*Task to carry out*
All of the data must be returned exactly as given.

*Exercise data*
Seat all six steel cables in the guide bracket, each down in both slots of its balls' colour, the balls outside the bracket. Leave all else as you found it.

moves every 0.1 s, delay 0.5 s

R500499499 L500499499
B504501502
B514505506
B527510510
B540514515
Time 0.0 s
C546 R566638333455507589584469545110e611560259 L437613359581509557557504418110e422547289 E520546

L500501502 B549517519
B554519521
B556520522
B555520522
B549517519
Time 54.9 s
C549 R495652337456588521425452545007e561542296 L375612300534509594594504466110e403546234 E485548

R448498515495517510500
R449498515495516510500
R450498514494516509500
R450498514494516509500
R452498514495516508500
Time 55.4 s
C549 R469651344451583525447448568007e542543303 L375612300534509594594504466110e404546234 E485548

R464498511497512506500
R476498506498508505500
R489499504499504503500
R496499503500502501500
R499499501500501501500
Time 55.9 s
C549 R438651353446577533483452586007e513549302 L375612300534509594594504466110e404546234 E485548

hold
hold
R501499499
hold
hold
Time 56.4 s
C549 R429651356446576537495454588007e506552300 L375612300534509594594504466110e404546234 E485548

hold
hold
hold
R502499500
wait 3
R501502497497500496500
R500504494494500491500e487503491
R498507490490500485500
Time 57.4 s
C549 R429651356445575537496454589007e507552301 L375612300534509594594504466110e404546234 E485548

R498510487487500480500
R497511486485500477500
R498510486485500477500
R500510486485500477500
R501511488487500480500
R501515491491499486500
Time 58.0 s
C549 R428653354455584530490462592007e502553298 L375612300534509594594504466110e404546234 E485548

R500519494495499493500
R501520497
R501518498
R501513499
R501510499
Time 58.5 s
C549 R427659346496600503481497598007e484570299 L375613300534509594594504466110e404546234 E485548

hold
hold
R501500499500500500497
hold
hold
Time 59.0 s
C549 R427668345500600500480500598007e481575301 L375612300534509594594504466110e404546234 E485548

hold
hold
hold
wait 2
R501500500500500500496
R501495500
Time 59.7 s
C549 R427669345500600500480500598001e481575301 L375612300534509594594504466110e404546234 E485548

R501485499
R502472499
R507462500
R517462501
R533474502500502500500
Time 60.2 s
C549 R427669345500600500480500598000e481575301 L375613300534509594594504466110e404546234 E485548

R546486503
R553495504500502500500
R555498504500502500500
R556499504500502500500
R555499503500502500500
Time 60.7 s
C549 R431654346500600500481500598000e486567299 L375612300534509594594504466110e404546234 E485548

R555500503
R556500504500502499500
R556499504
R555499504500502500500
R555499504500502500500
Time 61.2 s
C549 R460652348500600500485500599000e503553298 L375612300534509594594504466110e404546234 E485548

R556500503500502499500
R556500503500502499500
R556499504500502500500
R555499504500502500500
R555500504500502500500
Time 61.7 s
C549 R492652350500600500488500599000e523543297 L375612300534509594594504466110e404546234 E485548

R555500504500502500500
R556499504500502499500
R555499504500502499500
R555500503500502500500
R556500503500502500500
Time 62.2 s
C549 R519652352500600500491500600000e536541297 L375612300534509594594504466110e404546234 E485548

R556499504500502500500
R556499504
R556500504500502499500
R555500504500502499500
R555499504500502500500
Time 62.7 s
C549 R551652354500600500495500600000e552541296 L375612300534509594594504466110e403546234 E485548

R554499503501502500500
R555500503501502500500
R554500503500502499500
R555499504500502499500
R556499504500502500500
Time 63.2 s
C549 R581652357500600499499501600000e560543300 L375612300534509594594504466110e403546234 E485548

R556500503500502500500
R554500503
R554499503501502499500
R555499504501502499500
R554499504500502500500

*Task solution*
Seat all six steel cables in the guide bracket, each down in both slots of its balls' colour, the balls outside the bracket. Leave all else as you found it.

moves every 0.1 s, delay 0.5 s

R500499499 L500499499
B504501502
B514505506
B527510510
B540514515
Time 0.0 s
C546 R566638333455507589584469545110e611560259 L437613359581509557557504418110e422547289 E520546

L500501502 B549517519
B554519521
B556520522
B555520522
B549517519
Time 54.9 s
C549 R495652337456588521425452545007e561542296 L375612300534509594594504466110e403546234 E485548

R448498515495517510500
R449498515495516510500
R450498514494516509500
R450498514494516509500
R452498514495516508500
Time 55.4 s
C549 R469651344451583525447448568007e542543303 L375612300534509594594504466110e404546234 E485548

R464498511497512506500
R476498506498508505500
R489499504499504503500
R496499503500502501500
R499499501500501501500
Time 55.9 s
C549 R438651353446577533483452586007e513549302 L375612300534509594594504466110e404546234 E485548

hold
hold
R501499499
hold
hold
Time 56.4 s
C549 R429651356446576537495454588007e506552300 L375612300534509594594504466110e404546234 E485548

hold
hold
hold
R502499500
wait 3
R501502497497500496500
R500504494494500491500e487503491
R498507490490500485500
Time 57.4 s
C549 R429651356445575537496454589007e507552301 L375612300534509594594504466110e404546234 E485548

R498510487487500480500
R497511486485500477500
R498510486485500477500
R500510486485500477500
R501511488487500480500
R501515491491499486500
Time 58.0 s
C549 R428653354455584530490462592007e502553298 L375612300534509594594504466110e404546234 E485548

R500519494495499493500
R501520497
R501518498
R501513499
R501510499
Time 58.5 s
C549 R427659346496600503481497598007e484570299 L375613300534509594594504466110e404546234 E485548

hold
hold
R501500499500500500497
hold
hold
Time 59.0 s
C549 R427668345500600500480500598007e481575301 L375612300534509594594504466110e404546234 E485548

hold
hold
hold
wait 2
R501500500500500500496
R501495500
Time 59.7 s
C549 R427669345500600500480500598001e481575301 L375612300534509594594504466110e404546234 E485548

R501485499
R502472499
R507462500
R517462501
R533474502500502500500
Time 60.2 s
C549 R427669345500600500480500598000e481575301 L375613300534509594594504466110e404546234 E485548

R546486503
R553495504500502500500
R555498504500502500500
R556499504500502500500
R555499503500502500500
Time 60.7 s
C549 R431654346500600500481500598000e486567299 L375612300534509594594504466110e404546234 E485548

R555500503
R556500504500502499500
R556499504
R555499504500502500500
R555499504500502500500
Time 61.2 s
C549 R460652348500600500485500599000e503553298 L375612300534509594594504466110e404546234 E485548

R556500503500502499500
R556500503500502499500
R556499504500502500500
R555499504500502500500
R555500504500502500500
Time 61.7 s
C549 R492652350500600500488500599000e523543297 L375612300534509594594504466110e404546234 E485548

R555500504500502500500
R556499504500502499500
R555499504500502499500
R555500503500502500500
R556500503500502500500
Time 62.2 s
C549 R519652352500600500491500600000e536541297 L375612300534509594594504466110e404546234 E485548

R556499504500502500500
R556499504
R556500504500502499500
R555500504500502499500
R555499504500502500500
Time 62.7 s
C549 R551652354500600500495500600000e552541296 L375612300534509594594504466110e403546234 E485548

R554499503501502500500
R555500503501502500500
R554500503500502499500
R555499504500502499500
R556499504500502500500
Time 63.2 s
C549 R581652357500600499499501600000e560543300 L375612300534509594594504466110e403546234 E485548

R556500503500502500500
R554500503
R554499503501502499500
R555499504501502499500
R554499504500502500500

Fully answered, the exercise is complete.